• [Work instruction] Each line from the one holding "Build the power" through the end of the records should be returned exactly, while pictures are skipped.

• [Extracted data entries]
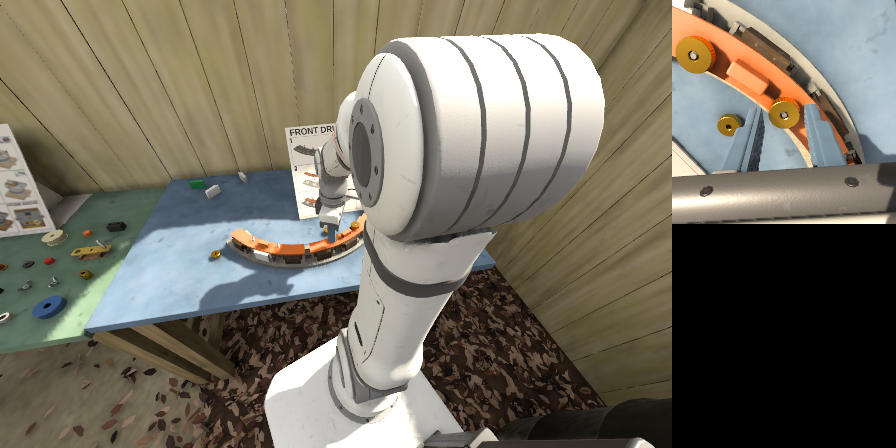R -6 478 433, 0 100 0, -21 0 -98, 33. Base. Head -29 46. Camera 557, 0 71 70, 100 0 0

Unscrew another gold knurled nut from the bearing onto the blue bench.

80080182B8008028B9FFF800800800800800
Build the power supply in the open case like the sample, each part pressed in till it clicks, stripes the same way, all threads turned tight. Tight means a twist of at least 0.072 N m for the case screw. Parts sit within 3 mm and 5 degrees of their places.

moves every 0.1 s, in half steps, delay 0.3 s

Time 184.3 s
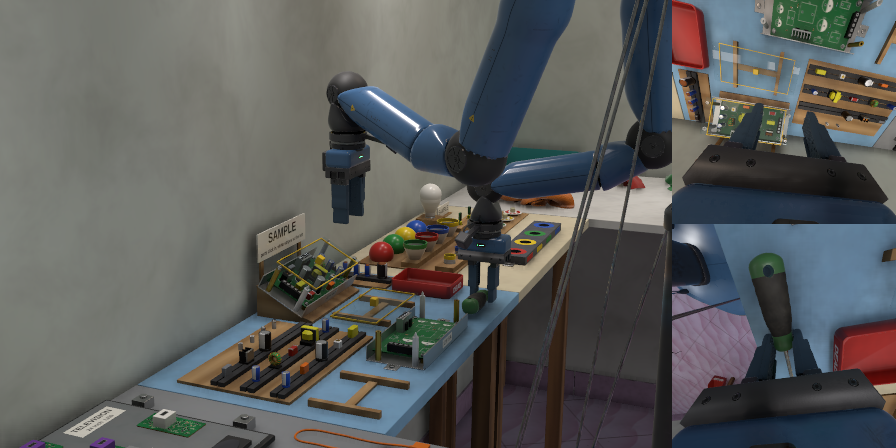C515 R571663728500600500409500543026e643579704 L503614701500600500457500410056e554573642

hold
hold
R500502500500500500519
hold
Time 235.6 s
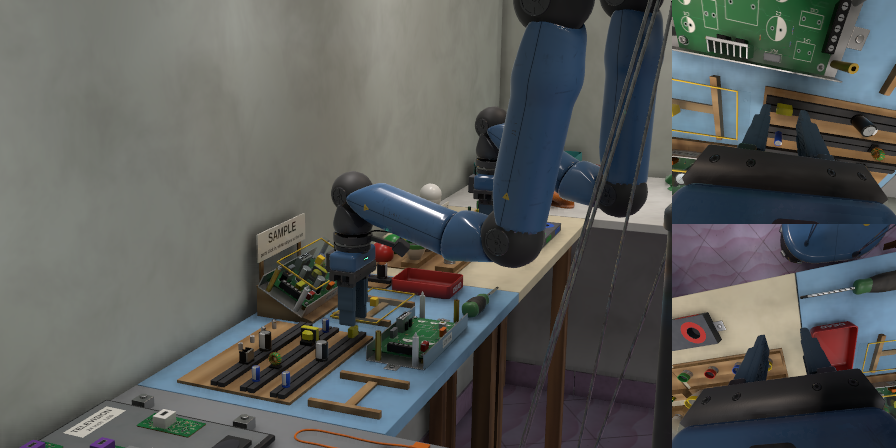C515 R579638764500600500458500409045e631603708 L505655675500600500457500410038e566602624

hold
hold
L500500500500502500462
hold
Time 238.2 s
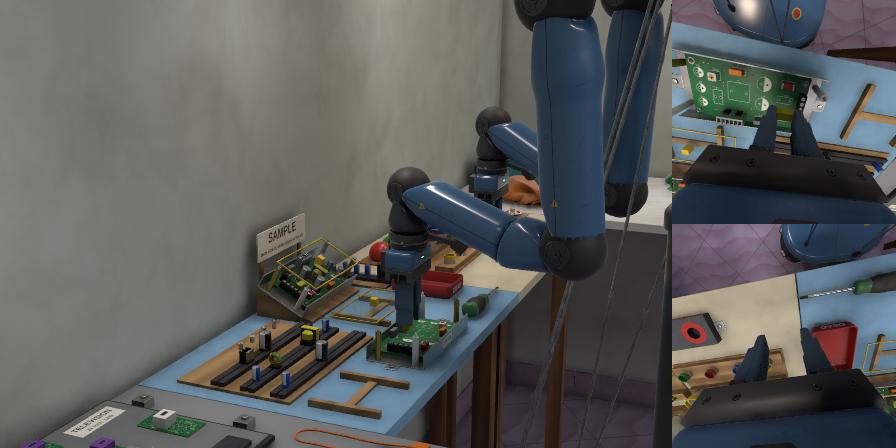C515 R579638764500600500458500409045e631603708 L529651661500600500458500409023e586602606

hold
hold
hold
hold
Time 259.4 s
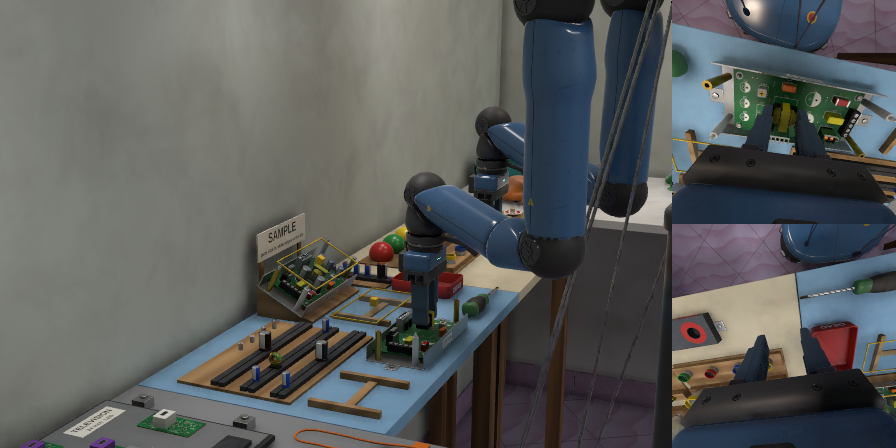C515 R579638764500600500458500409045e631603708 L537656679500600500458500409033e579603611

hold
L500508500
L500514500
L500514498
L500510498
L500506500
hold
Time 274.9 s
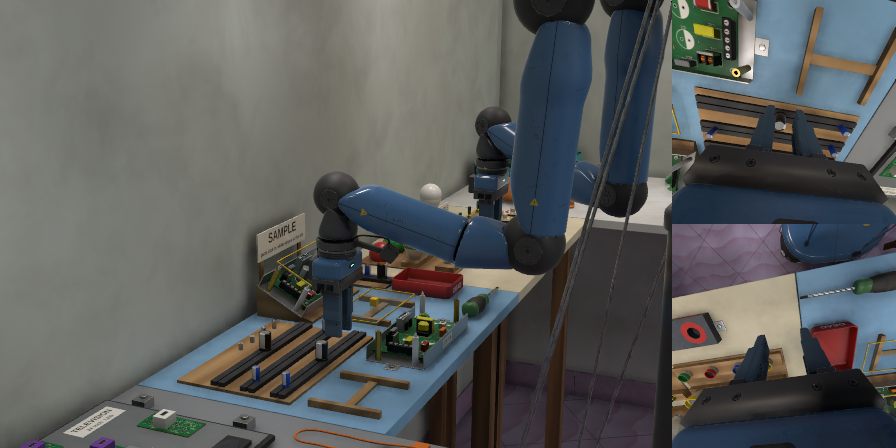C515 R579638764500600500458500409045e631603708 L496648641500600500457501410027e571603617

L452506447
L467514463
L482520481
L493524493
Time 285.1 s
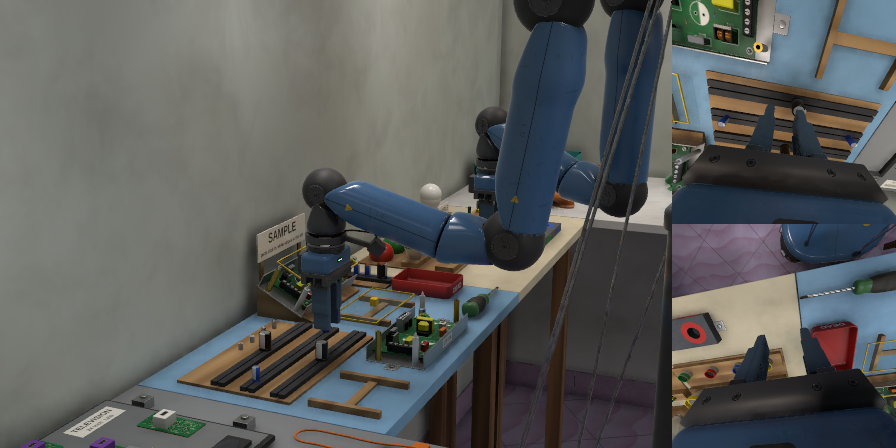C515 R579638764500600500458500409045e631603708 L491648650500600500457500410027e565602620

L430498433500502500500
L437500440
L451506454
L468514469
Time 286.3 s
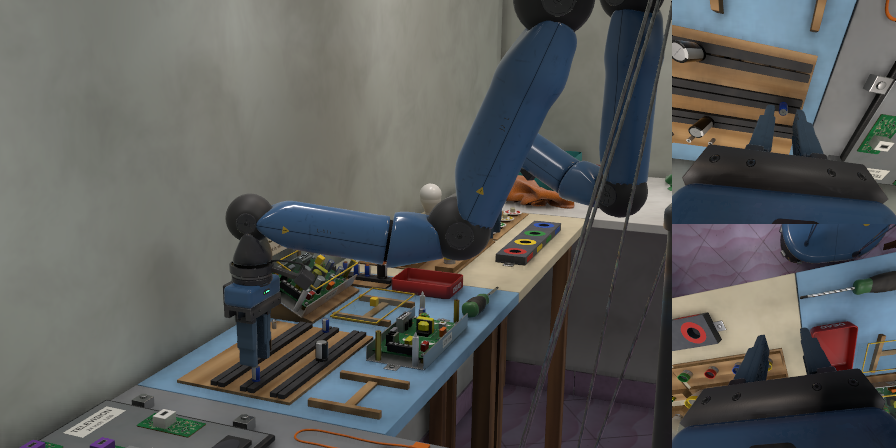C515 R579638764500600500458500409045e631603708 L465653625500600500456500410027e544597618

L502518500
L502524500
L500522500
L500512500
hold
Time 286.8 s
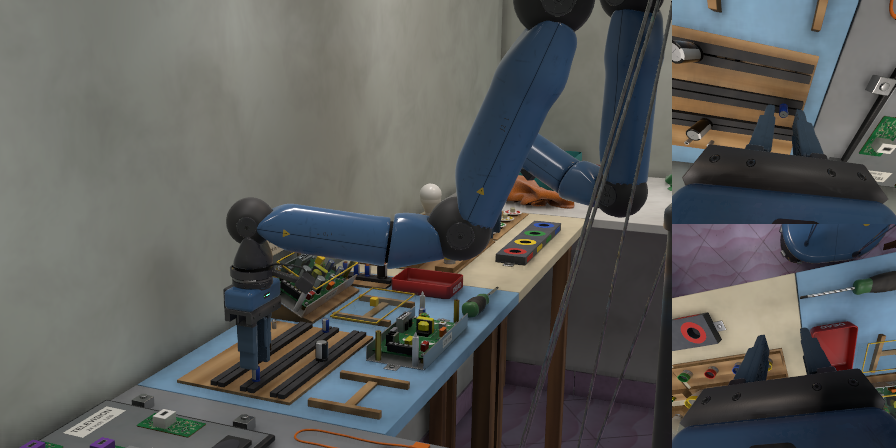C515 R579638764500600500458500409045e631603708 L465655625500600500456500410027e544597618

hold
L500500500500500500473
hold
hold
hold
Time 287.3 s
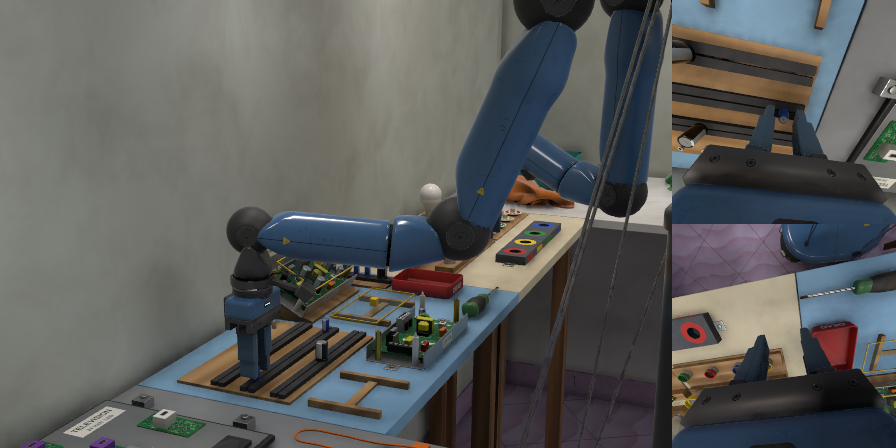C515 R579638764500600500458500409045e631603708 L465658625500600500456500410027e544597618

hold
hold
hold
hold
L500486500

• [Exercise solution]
Build the power supply in the open case like the sample, each part pressed in till it clicks, stripes the same way, all threads turned tight. Tight means a twist of at least 0.072 N m for the case screw. Parts sit within 3 mm and 5 degrees of their places.

moves every 0.1 s, in half steps, delay 0.3 s

Time 184.3 s
C515 R571663728500600500409500543026e643579704 L503614701500600500457500410056e554573642

hold
hold
R500502500500500500519
hold
Time 235.6 s
C515 R579638764500600500458500409045e631603708 L505655675500600500457500410038e566602624

hold
hold
L500500500500502500462
hold
Time 238.2 s
C515 R579638764500600500458500409045e631603708 L529651661500600500458500409023e586602606

hold
hold
hold
hold
Time 259.4 s
C515 R579638764500600500458500409045e631603708 L537656679500600500458500409033e579603611

hold
L500508500
L500514500
L500514498
L500510498
L500506500
hold
Time 274.9 s
C515 R579638764500600500458500409045e631603708 L496648641500600500457501410027e571603617

L452506447
L467514463
L482520481
L493524493
Time 285.1 s
C515 R579638764500600500458500409045e631603708 L491648650500600500457500410027e565602620

L430498433500502500500
L437500440
L451506454
L468514469
Time 286.3 s
C515 R579638764500600500458500409045e631603708 L465653625500600500456500410027e544597618

L502518500
L502524500
L500522500
L500512500
hold
Time 286.8 s
C515 R579638764500600500458500409045e631603708 L465655625500600500456500410027e544597618

hold
L500500500500500500473
hold
hold
hold
Time 287.3 s
C515 R579638764500600500458500409045e631603708 L465658625500600500456500410027e544597618

hold
hold
hold
hold
L500486500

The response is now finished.